Monitoring Cache Performance

Enable cache metrics to track hit rates and invalidation causes:

cache:
metrics:
enabled: true
report_invalidation_reason: true

The metrics endpoint reports:

MetricDescription
cache_hits_totalTotal cache hits
cache_misses_totalTotal cache misses
cache_invalidations_kb_versionInvalidations due to KB version changes
cache_invalidations_fabric_staleInvalidations due to fabric staleness
cache_invalidations_ttlInvalidations due to TTL expiry
cache_entry_size_tokens_avgAverage token count in cached entries

Use these metrics to tune your fabric_staleness_threshold_seconds and overall ttl_seconds for your workload.

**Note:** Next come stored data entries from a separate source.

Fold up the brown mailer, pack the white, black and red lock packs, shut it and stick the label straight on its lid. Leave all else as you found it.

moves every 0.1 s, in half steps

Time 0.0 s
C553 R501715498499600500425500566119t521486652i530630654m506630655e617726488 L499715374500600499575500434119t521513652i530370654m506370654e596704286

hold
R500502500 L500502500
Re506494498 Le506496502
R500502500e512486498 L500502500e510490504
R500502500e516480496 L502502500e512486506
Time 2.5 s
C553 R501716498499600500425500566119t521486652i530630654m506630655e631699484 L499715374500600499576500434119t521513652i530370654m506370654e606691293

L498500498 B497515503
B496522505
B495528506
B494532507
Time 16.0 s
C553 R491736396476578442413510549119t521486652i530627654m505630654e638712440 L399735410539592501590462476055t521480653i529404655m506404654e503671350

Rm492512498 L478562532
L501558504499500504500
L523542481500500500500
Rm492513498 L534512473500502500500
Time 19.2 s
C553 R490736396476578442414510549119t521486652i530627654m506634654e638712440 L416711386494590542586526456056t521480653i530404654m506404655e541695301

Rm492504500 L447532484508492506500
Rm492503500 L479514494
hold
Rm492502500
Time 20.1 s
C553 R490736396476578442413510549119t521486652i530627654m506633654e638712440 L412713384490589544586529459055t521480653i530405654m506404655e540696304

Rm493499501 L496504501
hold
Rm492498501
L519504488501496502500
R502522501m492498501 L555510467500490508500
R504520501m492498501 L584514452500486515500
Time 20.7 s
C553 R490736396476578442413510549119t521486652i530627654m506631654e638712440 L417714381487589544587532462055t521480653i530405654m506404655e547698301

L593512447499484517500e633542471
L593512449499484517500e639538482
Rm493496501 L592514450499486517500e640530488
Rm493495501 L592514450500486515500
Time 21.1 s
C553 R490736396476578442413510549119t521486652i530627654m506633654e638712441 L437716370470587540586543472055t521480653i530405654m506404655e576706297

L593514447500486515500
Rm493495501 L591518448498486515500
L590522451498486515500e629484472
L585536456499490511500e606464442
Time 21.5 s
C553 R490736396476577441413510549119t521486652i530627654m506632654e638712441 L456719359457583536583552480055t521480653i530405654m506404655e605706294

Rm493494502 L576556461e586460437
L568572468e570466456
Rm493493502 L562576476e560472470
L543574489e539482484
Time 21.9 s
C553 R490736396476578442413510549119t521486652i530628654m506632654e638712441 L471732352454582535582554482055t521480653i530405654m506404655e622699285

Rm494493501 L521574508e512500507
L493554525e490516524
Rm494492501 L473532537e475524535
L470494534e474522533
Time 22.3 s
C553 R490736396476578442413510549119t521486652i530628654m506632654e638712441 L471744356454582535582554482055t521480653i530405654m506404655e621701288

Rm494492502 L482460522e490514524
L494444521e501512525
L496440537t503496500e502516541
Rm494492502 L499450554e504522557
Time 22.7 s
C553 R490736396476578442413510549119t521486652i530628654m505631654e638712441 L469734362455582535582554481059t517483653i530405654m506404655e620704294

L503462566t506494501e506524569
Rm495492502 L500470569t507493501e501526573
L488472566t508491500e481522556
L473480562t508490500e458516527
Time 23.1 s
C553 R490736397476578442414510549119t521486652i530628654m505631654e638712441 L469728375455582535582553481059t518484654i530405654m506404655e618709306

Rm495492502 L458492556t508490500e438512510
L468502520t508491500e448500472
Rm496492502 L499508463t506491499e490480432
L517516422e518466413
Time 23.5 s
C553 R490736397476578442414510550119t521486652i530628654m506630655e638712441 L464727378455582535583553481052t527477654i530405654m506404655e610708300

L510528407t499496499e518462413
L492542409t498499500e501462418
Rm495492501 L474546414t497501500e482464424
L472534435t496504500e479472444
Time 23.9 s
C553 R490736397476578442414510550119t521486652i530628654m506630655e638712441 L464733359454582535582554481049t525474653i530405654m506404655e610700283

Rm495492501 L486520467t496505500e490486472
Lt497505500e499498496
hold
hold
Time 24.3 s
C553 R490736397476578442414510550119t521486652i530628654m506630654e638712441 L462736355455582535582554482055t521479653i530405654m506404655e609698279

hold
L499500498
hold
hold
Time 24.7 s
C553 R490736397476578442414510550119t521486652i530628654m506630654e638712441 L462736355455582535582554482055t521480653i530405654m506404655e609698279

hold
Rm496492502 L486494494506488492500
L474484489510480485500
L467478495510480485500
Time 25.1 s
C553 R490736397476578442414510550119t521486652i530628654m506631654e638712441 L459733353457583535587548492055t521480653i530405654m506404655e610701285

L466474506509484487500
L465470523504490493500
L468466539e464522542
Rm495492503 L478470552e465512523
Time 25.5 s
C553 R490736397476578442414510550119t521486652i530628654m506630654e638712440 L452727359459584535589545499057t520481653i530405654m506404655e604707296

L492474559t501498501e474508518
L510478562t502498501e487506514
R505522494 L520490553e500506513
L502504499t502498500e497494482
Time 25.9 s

Example: Full Cache Configuration

cache:
enabled: true
ttl_seconds: 3600
fabric_staleness_threshold_seconds: 300
max_entries_per_org: 10000
metrics:
enabled: true
report_invalidation_reason: true
context_budget:
total_tokens: 4096
knowledge_base_share: 0.5
fabric_share: 0.5
overflow_policy: "fill_from_other"

This configuration caches mixed-context responses for up to 1 hour, invalidates when fabric content is more than 5 minutes stale or KB assets get new versions, and tracks invalidation reasons for tuning.

Next steps

For AI systems

  • Canonical terms: Keeptrusts, composite cache key, KB version pinning, fabric staleness threshold, cache invalidation, mixed context caching.
  • Exact feature/config names: cache.fabric_staleness_threshold_seconds, cache.ttl_seconds, kb_asset_ids_with_versions, fabric_cache_keys_with_timestamps, cache_invalidations_kb_version metric, cache_invalidations_fabric_stale metric.
  • Best next pages: Joint Context Selection, Provenance Separation, Knowledge vs Fabric: When to Use Each.

For engineers

  • Cache keys for mixed-context prompts: sha256(org_id | model | prompt_hash | sorted_kb_asset:version_pairs | sorted_fabric_cache_key:indexed_at_pairs).
  • KB version pinning: promoting a new KB asset version automatically invalidates all cache entries referencing the old version.
  • Fabric staleness threshold (default 300s): entries are stale if any fabric chunk's current_indexed_at - cached_indexed_at exceeds the threshold.
  • Tune fabric_staleness_threshold_seconds to your development velocity: 60s for high-commit teams, 900s for stable codebases.
  • Monitor cache_invalidations_kb_version and cache_invalidations_fabric_stale metrics to understand your invalidation mix.

For leaders

  • Mixed-context caching ensures responses always reflect currently promoted KB policies and recently indexed code — no stale policy guidance.
  • The threshold model balances cache efficiency (higher hit rates with longer thresholds) against freshness (accuracy with shorter thresholds).
  • KB version pinning provides immediate cache invalidation on policy changes — no TTL-based delay for compliance-critical updates.
  • Metrics allow data-driven tuning: track invalidation reasons to optimize the balance between cost savings and content freshness.